In this paper, we study the properties of Germeier’s scalarization applied for solving multicriteria games. The equilibria and the equilibrium values of such games, as a rule, make sets, and the problems of parametrizing and approximating these sets arise. Shapley proved that Nash equilibrium of multicriteria matrix game can be found by solving a two-parametric family of scalar games obtained with the help of linear scalarization of the criteria vector. We show that Germeier’s scalarization parametrizes the equilibria of the multicriteria game by using one-parametric family of scalar games. Germeier’s scalarization has certain advantages over the linear one, and we suggest it for approximating the multicriteria game equilibria with a finite set. For two-criteria games with 2 × 2 matrices, we show by examples that there is no continuity of the values of scalar games in the scalarizing parameters.
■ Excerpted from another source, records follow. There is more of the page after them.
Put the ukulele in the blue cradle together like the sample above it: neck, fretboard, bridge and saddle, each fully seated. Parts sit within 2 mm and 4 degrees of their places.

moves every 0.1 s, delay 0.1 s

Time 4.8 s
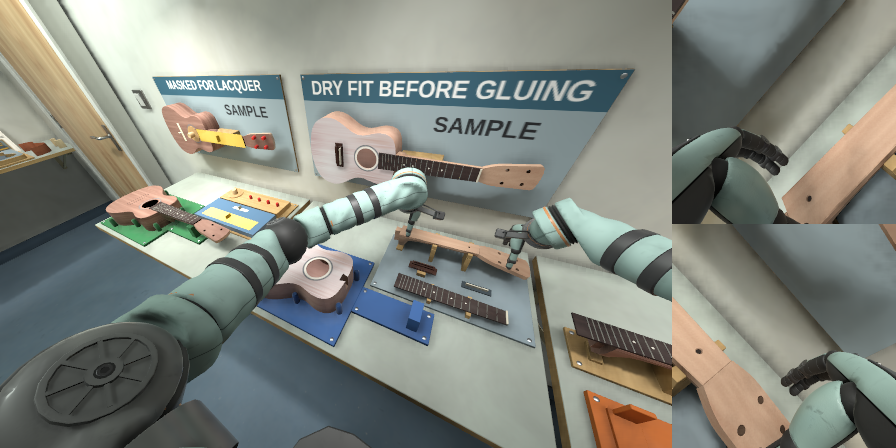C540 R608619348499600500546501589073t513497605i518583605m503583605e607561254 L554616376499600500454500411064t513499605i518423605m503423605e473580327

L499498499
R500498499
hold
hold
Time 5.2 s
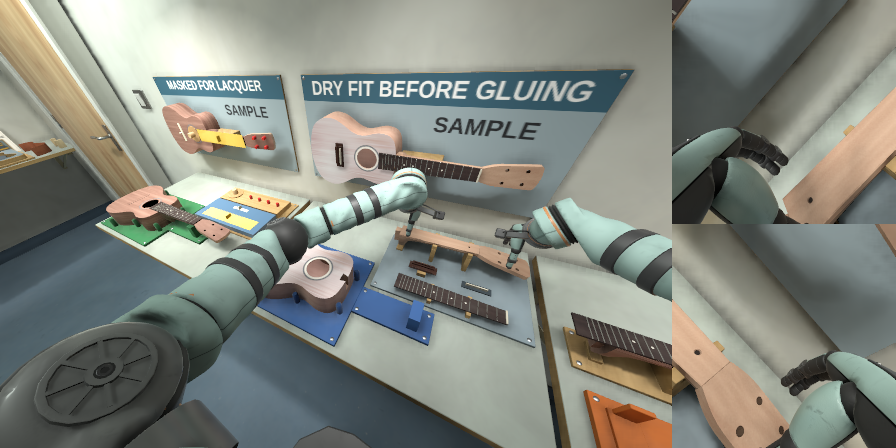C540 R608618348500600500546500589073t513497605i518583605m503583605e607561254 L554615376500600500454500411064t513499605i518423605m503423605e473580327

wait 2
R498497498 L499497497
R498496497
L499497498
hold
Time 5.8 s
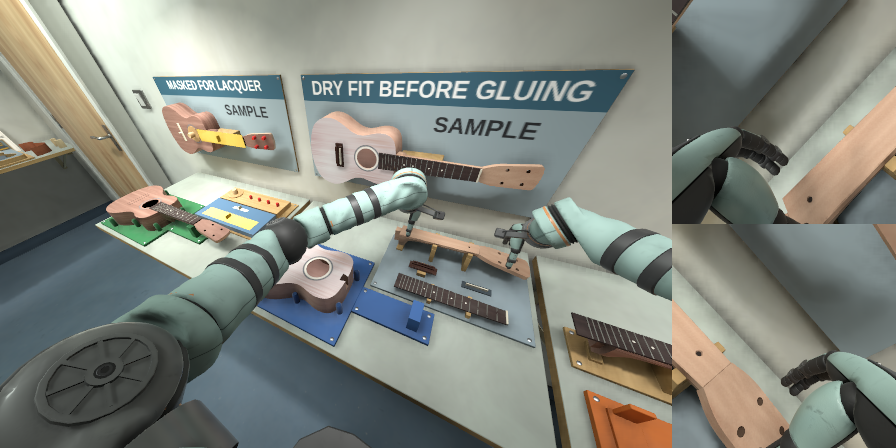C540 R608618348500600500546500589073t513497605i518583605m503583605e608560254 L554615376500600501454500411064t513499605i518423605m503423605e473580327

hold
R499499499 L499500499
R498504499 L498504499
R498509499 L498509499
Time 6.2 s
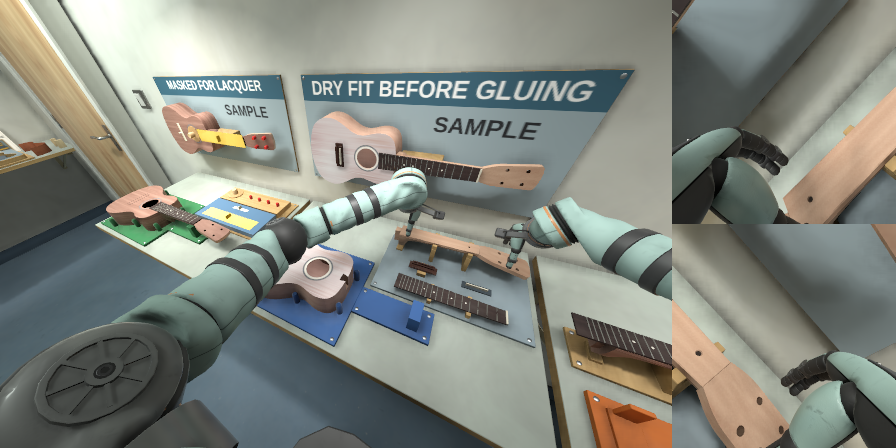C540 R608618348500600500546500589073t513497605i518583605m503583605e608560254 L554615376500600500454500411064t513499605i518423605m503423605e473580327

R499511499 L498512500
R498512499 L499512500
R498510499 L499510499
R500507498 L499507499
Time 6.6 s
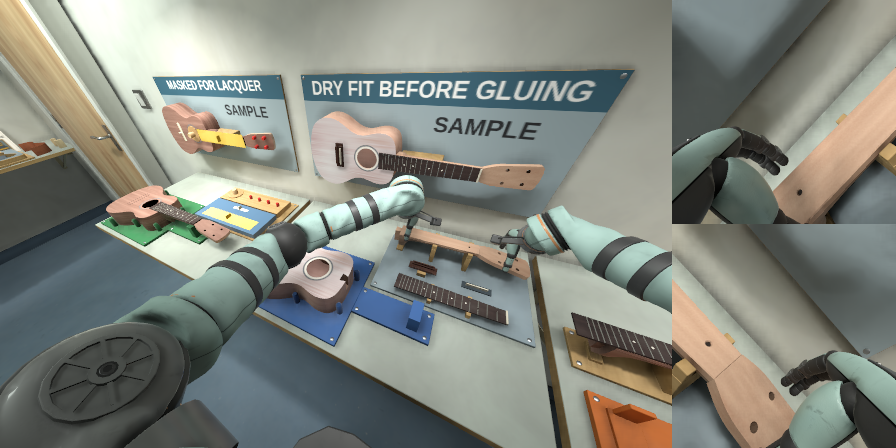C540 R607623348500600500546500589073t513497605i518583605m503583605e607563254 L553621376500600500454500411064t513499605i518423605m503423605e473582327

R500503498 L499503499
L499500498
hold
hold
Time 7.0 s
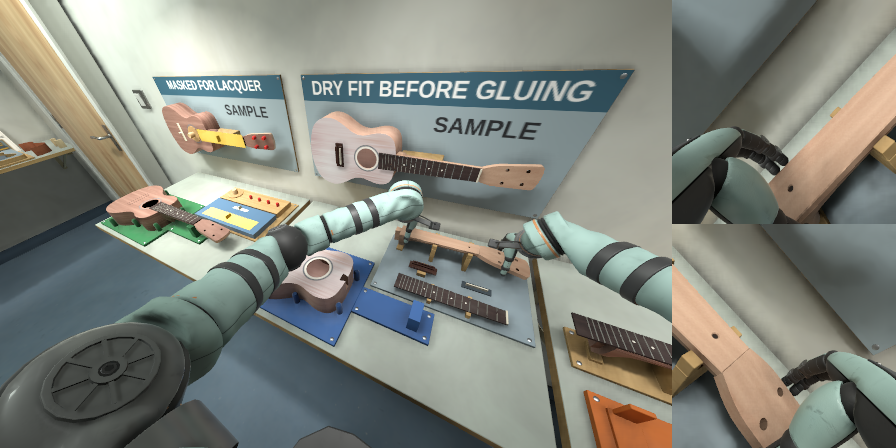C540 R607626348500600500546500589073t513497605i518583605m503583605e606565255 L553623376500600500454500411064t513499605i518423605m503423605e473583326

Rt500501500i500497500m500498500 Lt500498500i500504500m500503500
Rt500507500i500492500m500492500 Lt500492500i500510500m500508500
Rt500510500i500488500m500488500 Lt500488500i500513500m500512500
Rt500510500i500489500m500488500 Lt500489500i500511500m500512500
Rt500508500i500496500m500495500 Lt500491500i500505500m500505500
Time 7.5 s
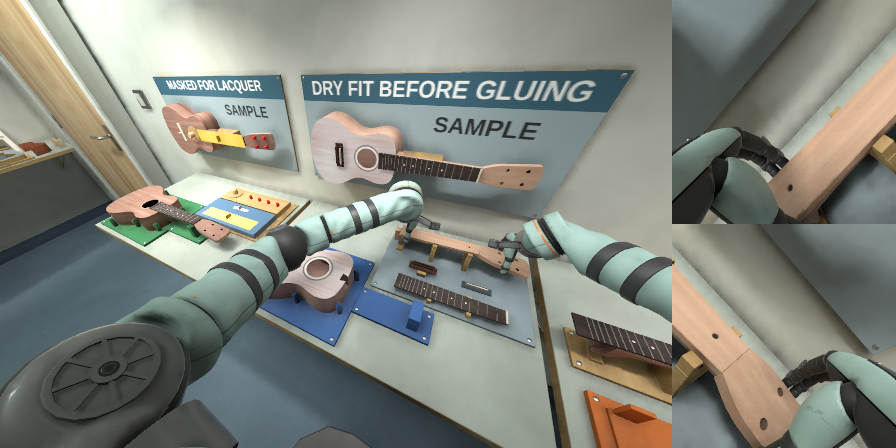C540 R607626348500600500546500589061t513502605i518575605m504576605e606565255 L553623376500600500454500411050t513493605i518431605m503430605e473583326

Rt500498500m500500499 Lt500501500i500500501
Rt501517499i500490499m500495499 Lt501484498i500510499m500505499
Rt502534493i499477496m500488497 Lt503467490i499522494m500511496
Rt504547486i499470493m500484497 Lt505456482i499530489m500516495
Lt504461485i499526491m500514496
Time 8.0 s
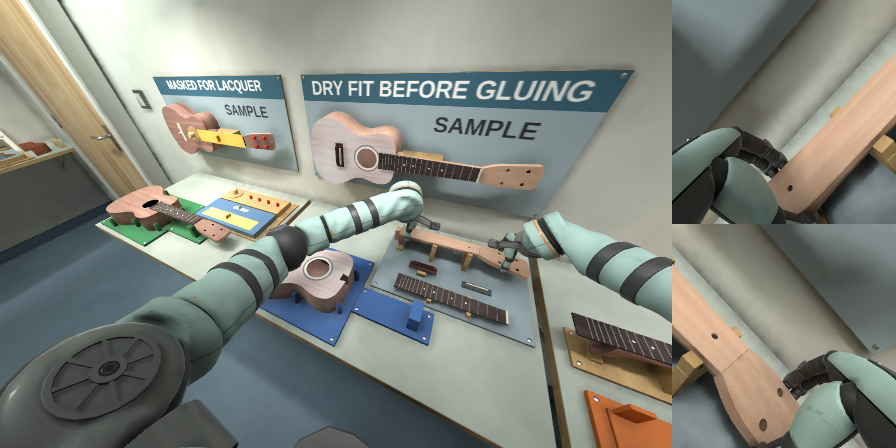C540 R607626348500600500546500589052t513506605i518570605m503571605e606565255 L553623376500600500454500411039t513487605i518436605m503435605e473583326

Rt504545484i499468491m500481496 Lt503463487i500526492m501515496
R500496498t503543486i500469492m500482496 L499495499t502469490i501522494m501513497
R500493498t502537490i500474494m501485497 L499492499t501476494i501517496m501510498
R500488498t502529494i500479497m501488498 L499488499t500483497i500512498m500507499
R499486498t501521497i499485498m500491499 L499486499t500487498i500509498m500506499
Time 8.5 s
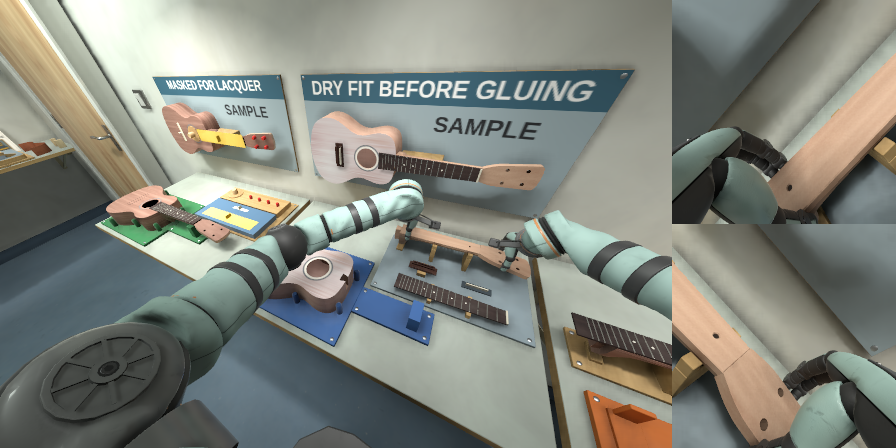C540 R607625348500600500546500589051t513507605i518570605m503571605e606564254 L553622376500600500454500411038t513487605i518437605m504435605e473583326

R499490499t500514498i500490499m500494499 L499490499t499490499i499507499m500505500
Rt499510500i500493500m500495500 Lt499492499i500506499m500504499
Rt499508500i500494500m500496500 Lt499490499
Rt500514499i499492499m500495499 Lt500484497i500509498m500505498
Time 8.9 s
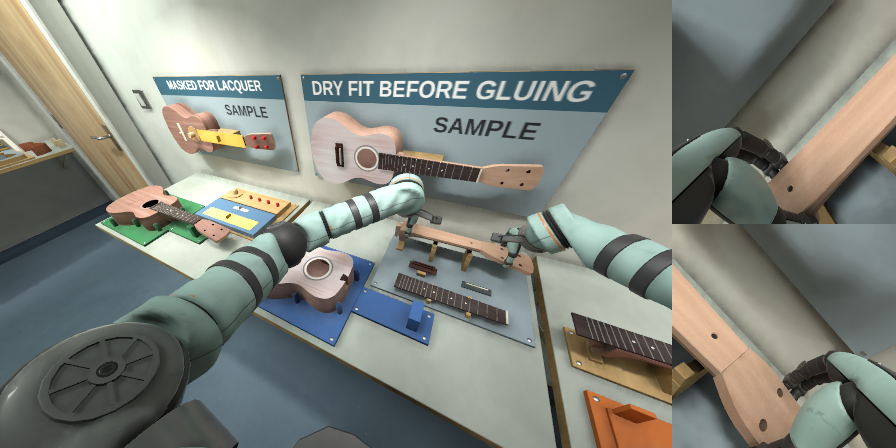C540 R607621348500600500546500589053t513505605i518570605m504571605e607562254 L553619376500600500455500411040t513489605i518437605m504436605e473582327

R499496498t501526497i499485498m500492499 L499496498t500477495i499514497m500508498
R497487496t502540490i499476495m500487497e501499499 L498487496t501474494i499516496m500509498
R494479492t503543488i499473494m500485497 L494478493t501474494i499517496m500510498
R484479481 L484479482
We prove one-sided (from the left or from the right) continuity for the game values. As a result, we come to convergence in Hausdorff metric for the set of equilibrium values obtained for ϵ -net on the simplex of scalarizing parameters to the value of the multicriteria game as ϵ → 0 . The constructed finite approximation may be helpful in practical applications, where players try to find a compromise in an iterative negotiating procedure under multiple criteria.

Suggested Citation

  • Natalia Novikova & Irina Pospelova, 2022. "Germeier’s Scalarization for Approximating Solution of Multicriteria Matrix Games," Mathematics, MDPI, vol. 11(1), pages 1-28, December.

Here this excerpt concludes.